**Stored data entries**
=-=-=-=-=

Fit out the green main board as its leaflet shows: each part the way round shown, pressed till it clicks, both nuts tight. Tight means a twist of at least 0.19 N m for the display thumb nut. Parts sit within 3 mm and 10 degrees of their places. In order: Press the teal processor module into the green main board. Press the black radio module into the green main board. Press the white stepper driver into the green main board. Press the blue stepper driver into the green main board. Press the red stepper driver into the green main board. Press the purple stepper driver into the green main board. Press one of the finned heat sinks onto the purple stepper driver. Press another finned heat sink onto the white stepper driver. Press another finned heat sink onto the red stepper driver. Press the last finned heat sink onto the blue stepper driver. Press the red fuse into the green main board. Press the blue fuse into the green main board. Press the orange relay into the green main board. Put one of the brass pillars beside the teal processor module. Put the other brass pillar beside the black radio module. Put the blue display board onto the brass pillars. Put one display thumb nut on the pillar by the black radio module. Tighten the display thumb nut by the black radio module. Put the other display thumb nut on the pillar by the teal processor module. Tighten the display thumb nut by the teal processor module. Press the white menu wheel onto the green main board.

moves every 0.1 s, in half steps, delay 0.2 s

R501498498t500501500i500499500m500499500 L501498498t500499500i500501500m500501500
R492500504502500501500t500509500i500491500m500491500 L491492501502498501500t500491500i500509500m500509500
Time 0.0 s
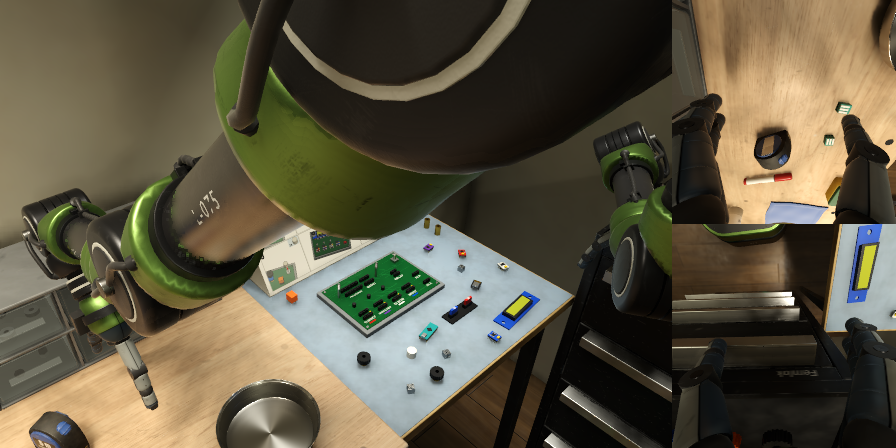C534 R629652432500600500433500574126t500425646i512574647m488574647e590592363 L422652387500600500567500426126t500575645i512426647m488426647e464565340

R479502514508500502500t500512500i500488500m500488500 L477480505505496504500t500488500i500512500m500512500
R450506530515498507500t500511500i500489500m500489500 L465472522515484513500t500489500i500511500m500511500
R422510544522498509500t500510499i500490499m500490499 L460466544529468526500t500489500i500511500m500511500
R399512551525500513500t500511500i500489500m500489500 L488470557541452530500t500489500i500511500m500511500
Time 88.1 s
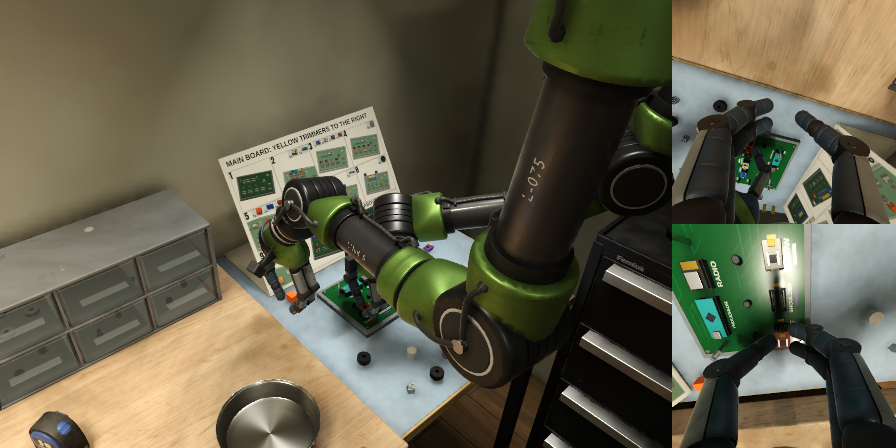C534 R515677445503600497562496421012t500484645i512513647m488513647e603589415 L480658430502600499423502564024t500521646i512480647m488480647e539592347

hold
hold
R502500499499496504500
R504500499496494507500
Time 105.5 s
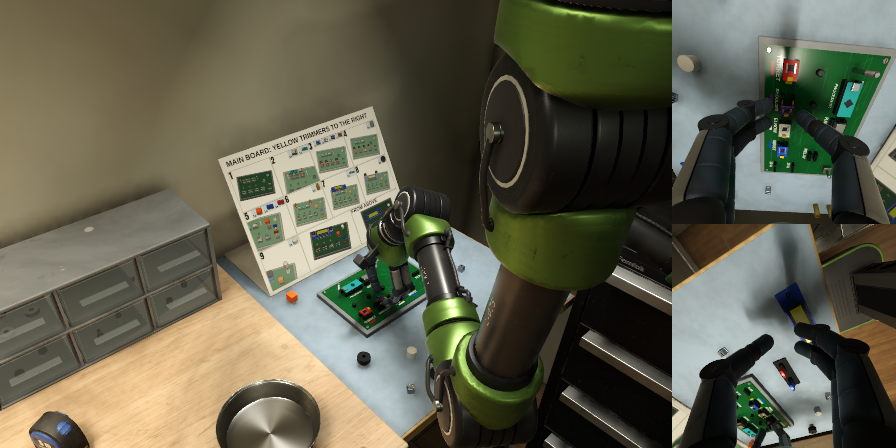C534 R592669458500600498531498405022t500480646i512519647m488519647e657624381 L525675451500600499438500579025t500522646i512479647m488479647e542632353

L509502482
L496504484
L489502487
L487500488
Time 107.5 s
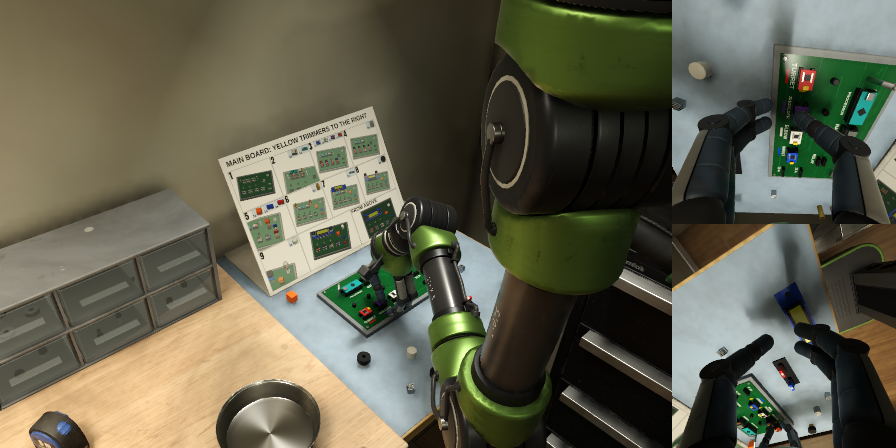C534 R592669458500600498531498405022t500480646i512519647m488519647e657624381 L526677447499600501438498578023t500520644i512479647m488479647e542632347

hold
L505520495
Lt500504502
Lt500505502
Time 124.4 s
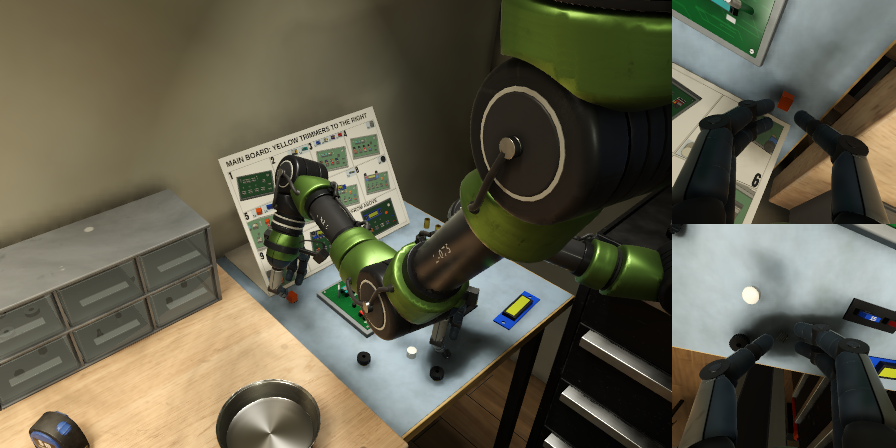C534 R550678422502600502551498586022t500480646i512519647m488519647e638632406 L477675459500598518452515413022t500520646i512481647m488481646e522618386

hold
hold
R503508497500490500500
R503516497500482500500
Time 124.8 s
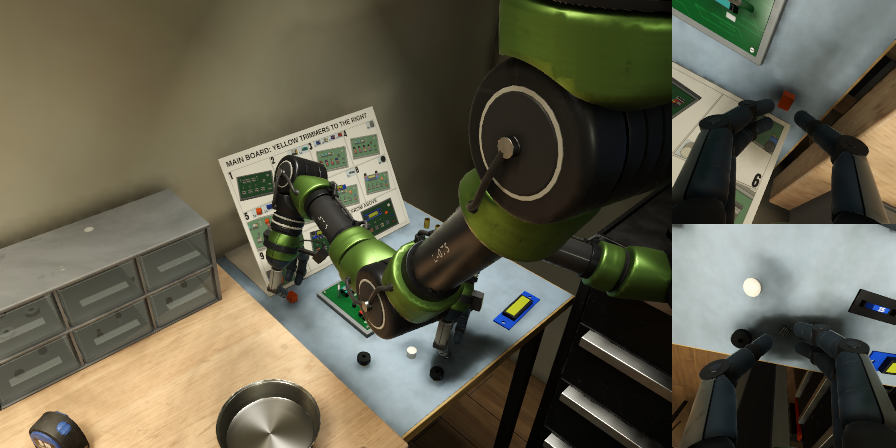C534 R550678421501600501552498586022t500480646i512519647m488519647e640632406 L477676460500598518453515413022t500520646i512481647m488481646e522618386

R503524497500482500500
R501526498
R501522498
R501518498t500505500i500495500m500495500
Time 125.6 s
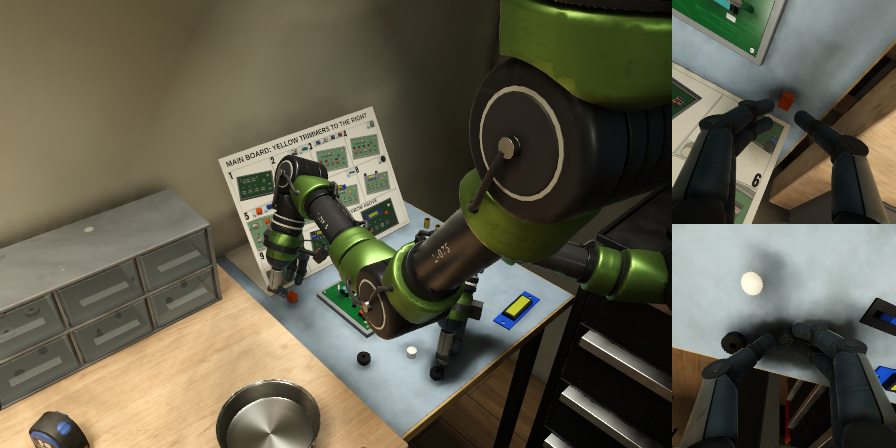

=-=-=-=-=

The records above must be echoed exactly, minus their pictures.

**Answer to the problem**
Fit out the green main board as its leaflet shows: each part the way round shown, pressed till it clicks, both nuts tight. Tight means a twist of at least 0.19 N m for the display thumb nut. Parts sit within 3 mm and 10 degrees of their places. In order: Press the teal processor module into the green main board. Press the black radio module into the green main board. Press the white stepper driver into the green main board. Press the blue stepper driver into the green main board. Press the red stepper driver into the green main board. Press the purple stepper driver into the green main board. Press one of the finned heat sinks onto the purple stepper driver. Press another finned heat sink onto the white stepper driver. Press another finned heat sink onto the red stepper driver. Press the last finned heat sink onto the blue stepper driver. Press the red fuse into the green main board. Press the blue fuse into the green main board. Press the orange relay into the green main board. Put one of the brass pillars beside the teal processor module. Put the other brass pillar beside the black radio module. Put the blue display board onto the brass pillars. Put one display thumb nut on the pillar by the black radio module. Tighten the display thumb nut by the black radio module. Put the other display thumb nut on the pillar by the teal processor module. Tighten the display thumb nut by the teal processor module. Press the white menu wheel onto the green main board.

moves every 0.1 s, in half steps, delay 0.2 s

R501498498t500501500i500499500m500499500 L501498498t500499500i500501500m500501500
R492500504502500501500t500509500i500491500m500491500 L491492501502498501500t500491500i500509500m500509500
Time 0.0 s
C534 R629652432500600500433500574126t500425646i512574647m488574647e590592363 L422652387500600500567500426126t500575645i512426647m488426647e464565340

R479502514508500502500t500512500i500488500m500488500 L477480505505496504500t500488500i500512500m500512500
R450506530515498507500t500511500i500489500m500489500 L465472522515484513500t500489500i500511500m500511500
R422510544522498509500t500510499i500490499m500490499 L460466544529468526500t500489500i500511500m500511500
R399512551525500513500t500511500i500489500m500489500 L488470557541452530500t500489500i500511500m500511500
Time 88.1 s
C534 R515677445503600497562496421012t500484645i512513647m488513647e603589415 L480658430502600499423502564024t500521646i512480647m488480647e539592347

hold
hold
R502500499499496504500
R504500499496494507500
Time 105.5 s
C534 R592669458500600498531498405022t500480646i512519647m488519647e657624381 L525675451500600499438500579025t500522646i512479647m488479647e542632353

L509502482
L496504484
L489502487
L487500488
Time 107.5 s
C534 R592669458500600498531498405022t500480646i512519647m488519647e657624381 L526677447499600501438498578023t500520644i512479647m488479647e542632347

hold
L505520495
Lt500504502
Lt500505502
Time 124.4 s
C534 R550678422502600502551498586022t500480646i512519647m488519647e638632406 L477675459500598518452515413022t500520646i512481647m488481646e522618386

hold
hold
R503508497500490500500
R503516497500482500500
Time 124.8 s
C534 R550678421501600501552498586022t500480646i512519647m488519647e640632406 L477676460500598518453515413022t500520646i512481647m488481646e522618386

R503524497500482500500
R501526498
R501522498
R501518498t500505500i500495500m500495500
Time 125.6 s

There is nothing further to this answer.